Judge: HHJ Parry
Citation:  EWCOP B27
This case was concerned with the capacity of MB to make decisions about his residence, care and contact arrangements. It is the culmination of a series of judgments, the first being reported in 2007.
MB had since 2007 been treated by the local authority providing care to MB, all the Court instructed experts, MB’s litigation friend and ultimately the Court as someone who lacked capacity to make decisions as to his residence, care assessment and treatment for his learning difficulties, epilepsy, autistic spectrum disorder behavioural problems and as to the nature and extent of his contact with his mother.
In 2017, in the course of yet further litigation, the court received a report from Dr Leighton, an independently instructed Consultant Psychiatrist. Dr Leighton was of the view that MB had capacity to make the relevant decisions, but “would, from time to time, in circumstances that could not be accurately predicted, lose capacity to make decisions about his immediate wellbeing.“ Dr Leighton was unable to predict the duration of that loss of capacity: “[i]t could be ‘for a matter of hours or even for a matter of days.’”
The judge was clearly troubled at to what could have caused what she described as a radical change in MB’s capacity to make decisions. A second consultant psychiatrist was therefore instructed to report – Dr Lisa Rippon. Her report concurred with Dr Leighton’s. The two experts produced a joint statement. This paragraph is set out in the judgment:
Both Dr Rippon and Dr Leighton agreed that MB’s capacity could fluctuate during times of seizure activity but also when his level of anxiety rises and he becomes distressed because of environmental triggers. It was Dr Leighton’s view that these periods could last for several days and he gave the example of the time that MB had become angry with his RPR and had refused to see her for a week. However, what is less clear is whether his capacity was affected over the whole of this period. Therefore, although both doctors agreed that MB’s capacity had fluctuated, what is less certain is how long these periods could last.
The parties did not wish to challenge the expert evidence, and submitted a consent order bringing the proceedings to an end on the basis that the Court lacked jurisdiction over MB. Her Honour Judge Parry held that she was:
satisfied on the basis of the evidence that is placed before the Court that I should approve the consented disposal of these proceedings. I do so on this basis, all Courts make decisions on the evidence that his presented to that, to that extent, the Court is the servant of the evidence that is provided by the parties. Whilst the Court has an overall directing role in identifying the type and nature of evidence that it requires to make decisions, ultimately those decisions must be faithful to the evidence that is capable of being accepted.
It would therefore be illogical for the Court to arrive at a different position from that which is jointly argued for on the basis of evidence which is jointly accepted as valid.
The difficulties this would pose those providing services to MB on the ground was not lost on HHJ Parry QC, who noted that:
It is a clear undercurrent in these proceedings that those who know MB particularly well, including those who have been providing care to him over a number of years and his social worker, have worries about MB’s future and how he will adapt to the changes that may become open to him. There are also understandably legitimate concerns and worries as to the impact upon him of making changes to a routine that he has become very used to over the last nine years or so. Those are legitimate concerns for professionals to have both at a personal and professional level for MB.’

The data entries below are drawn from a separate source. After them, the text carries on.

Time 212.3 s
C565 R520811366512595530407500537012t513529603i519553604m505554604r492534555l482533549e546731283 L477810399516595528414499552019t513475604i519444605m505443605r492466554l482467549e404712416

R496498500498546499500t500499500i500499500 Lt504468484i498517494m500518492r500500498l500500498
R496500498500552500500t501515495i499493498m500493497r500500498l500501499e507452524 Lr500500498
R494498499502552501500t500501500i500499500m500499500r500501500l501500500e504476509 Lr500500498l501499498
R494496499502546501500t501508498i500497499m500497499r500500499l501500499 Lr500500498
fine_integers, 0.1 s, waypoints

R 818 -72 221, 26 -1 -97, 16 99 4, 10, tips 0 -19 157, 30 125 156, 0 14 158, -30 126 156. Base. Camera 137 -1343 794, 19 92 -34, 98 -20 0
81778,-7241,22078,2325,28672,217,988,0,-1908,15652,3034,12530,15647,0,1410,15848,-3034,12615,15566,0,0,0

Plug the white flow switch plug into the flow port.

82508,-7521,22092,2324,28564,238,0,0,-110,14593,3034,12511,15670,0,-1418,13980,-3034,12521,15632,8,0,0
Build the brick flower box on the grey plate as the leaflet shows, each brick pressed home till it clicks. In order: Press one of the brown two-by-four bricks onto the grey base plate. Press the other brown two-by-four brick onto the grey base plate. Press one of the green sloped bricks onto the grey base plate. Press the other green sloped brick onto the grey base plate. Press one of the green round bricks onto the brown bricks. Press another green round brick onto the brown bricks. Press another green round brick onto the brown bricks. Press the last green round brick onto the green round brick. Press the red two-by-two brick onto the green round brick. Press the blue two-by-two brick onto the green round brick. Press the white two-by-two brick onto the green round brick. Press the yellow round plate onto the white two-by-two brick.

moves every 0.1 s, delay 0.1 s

Lastly, HHJ Parry noted that the “proceedings conclude without any clarity as to what alternative care arrangements could be made available for MB” but unsatisfactory as this was, she correctly identified that this was no longer the concern of the Court.
This case is an interesting example of what the court should do in the face of joint expert evidence as to capacity that it does not find convincing. Reading between the lines, it appears as if the judge felt that her hands were tied by the parties’ willingness to accept that evidence.
While it is difficult for a court to take a different approach to that of the parties, the court’s jurisdiction is ultimately an inquisitorial one. It would have been interesting to see what the court had done had (as is not uncommon) all the evidence been to the effect that MB lacked capacity but the court was not satisfied as to its quality. There is, of course, the asymmetry introduced by the presumption of capacity, but HHJ Parry did not make express reference to this. Further, what is not clear from the judgment is whether was an exploration of (1) the extent to which the current care package was maximising MB’s capacity (by reducing his anxiety and minimising the environmental triggers that may cause him to slide into incapacity); and (2) the likelihood of him losing the capacity to make decisions in the absence of the care package.
We suggest that this could have been a legitimate avenue of exploration in this case. There are cases in which it is only after a period of time in which a care package has been imposed on P via the MCA (in respect of a non-compliant diabetic for example), that P is able to make capacitous decisions. Once P has regained capacity to make decisions about care (and makes the unwise decision to refuse all care), P’s health declines and P again loses the capacity to make decisions about care. We suggest that the court must have power in a case of that nature to put in place a regime that kicks in once P loses capacity, and we have had – unreported – experience of the court making ‘contingent’ declarations/decisions to cater for sufficiently foreseeable circumstances.